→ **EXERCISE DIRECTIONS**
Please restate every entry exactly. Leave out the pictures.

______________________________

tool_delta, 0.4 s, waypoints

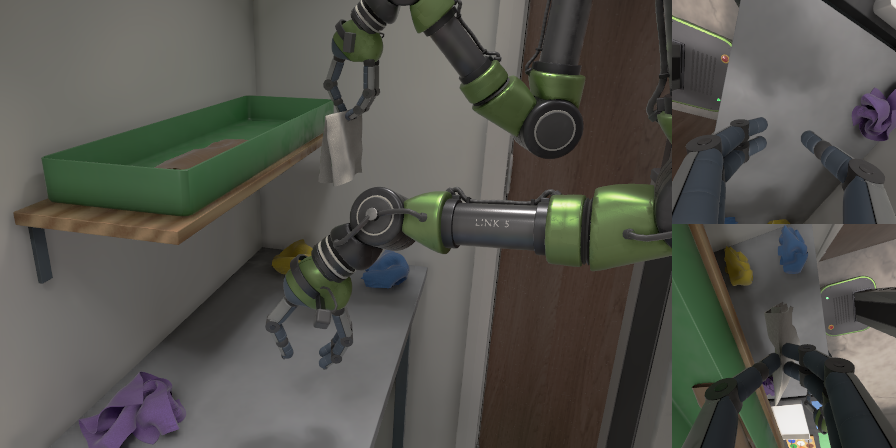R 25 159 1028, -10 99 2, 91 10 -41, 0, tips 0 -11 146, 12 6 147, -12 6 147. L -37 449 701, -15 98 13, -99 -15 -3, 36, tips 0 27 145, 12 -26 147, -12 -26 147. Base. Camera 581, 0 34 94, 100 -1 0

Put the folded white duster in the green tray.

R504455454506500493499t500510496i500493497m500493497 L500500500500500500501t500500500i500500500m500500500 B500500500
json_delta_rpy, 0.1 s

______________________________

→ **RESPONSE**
tool_delta, 0.4 s, waypoints

R 25 159 1028, -10 99 2, 91 10 -41, 0, tips 0 -11 146, 12 6 147, -12 6 147. L -37 449 701, -15 98 13, -99 -15 -3, 36, tips 0 27 145, 12 -26 147, -12 -26 147. Base. Camera 581, 0 34 94, 100 -1 0

Put the folded white duster in the green tray.

R504455454506500493499t500510496i500493497m500493497 L500500500500500500501t500500500i500500500m500500500 B500500500
json_delta_rpy, 0.1 s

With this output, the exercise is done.